What are OpenAI GPT tokens?
Tokens are pieces of text
Tokens are the basic unit that OpenAI GPT models use to compute the length of a text and split it into semantic pieces for efficient processing. They are groups of characters, which sometimes align with words, but not always. Small English words can fit into a token, but most of the time, words will need more than one token. Also, there are some tokens to represent punctuation signs or emojis. This is why the tokens count is usually different and larger than word count.
Video tutorial
How to count tokens in my text?
In order to know exactly how many tokens are in your text, you need to tokenize your text, which means running a tokenizer algorithm that will count all the tokens. Sounds difficult? It’s actually as easy as copy/pasting. You can use our free tokenizer.

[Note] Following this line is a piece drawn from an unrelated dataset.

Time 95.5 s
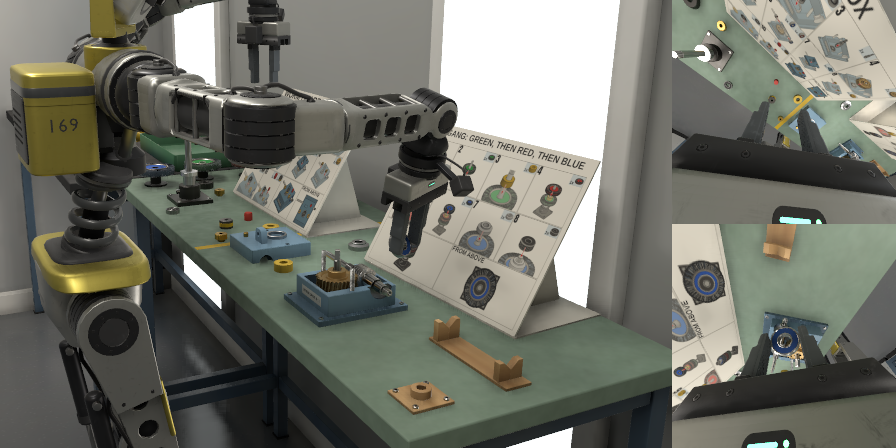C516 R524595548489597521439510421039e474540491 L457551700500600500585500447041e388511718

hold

There are several tokenizing algorithms (cl100k_base and o200k_base are the most popular at the moment) that have different vocabulary size (total amount of tokens). Usually vocabulary size varies between 50k and 200k.
Rule of thumb for word to token ratio
Word counts vary by language because the way text is split into tokens differs from one language to another.
On average (figures from this study):
- English: 1 word ≈ 1.3 tokens
- French: 1 word ≈ 2 tokens
- German: 1 word ≈ 2.1 tokens
- Spanish: 1 word ≈ 2.1 tokens
- Chinese: 1 word ≈ 2.5 tokens
- Russian: 1 word ≈ 3.3 tokens
- Vietnamese: 1 word ≈ 3.3 tokens
- Arabic: 1 word ≈ 4 tokens
- Hindi: 1 word ≈ 6.4 tokens
Refer to the study for other languages and models.
These figures are presented for estimation purposes only and are not guaranteed.
How many tokens for punctuation marks, special characters and emojis?
Punctuation marks (,:;?!) = 1 token Special characters (∝√∅°¬) = 1 to 3 tokens Emojis (😁🙂🤩) = 2 to 3 tokens
Word and token counts examples
Write a tagline for an ice cream shop A scoop of happiness in every cone! ⮑ 15 words · 19 tokens
Generate 3 subject lines for a cold email about Instagram growth
1. "9 Ways to Boost Your Instagram Reach & Engagement" 2. "Explode Your Instagram Following - Log in to Find Out How" 3. "Maximize Your Instagram Presence - Learn How Now" ⮑ 40 words · 58 tokens
Write a thank you email to my grandmother
Dear Grandma, I hope this letter finds you well and happy. I wanted to thank you for the thoughtful and generous gift that you sent my way. It was so thoughtful of you and I truly appreciate it. Your gift was so lovely and will certainly be used and enjoyed. It was a perfect way to brighten up my day. Thank you for all the love and support you continue to give me.It means more to me than anything else. With love and gratitude, ⮑ 93 words · 107 tokens
What is the price of a token?
The price of a token depends on the model. The price is per 1M tokens. Find the pricing table below:
What is the max_tokens parameter?
max_tokens is the maximum of new tokens that should be generated in any request to OpenAI GPT APIs. This applies to requests made through GPT for Sheets and Docs. It should always obey the following constraint: prompt_tokens + max_tokens ≤ model capacity
What to do if the response from GPT is cut?
If your response is cut, it means you didn’t provide a large enough max_tokens value. You should increase the max_tokens parameter.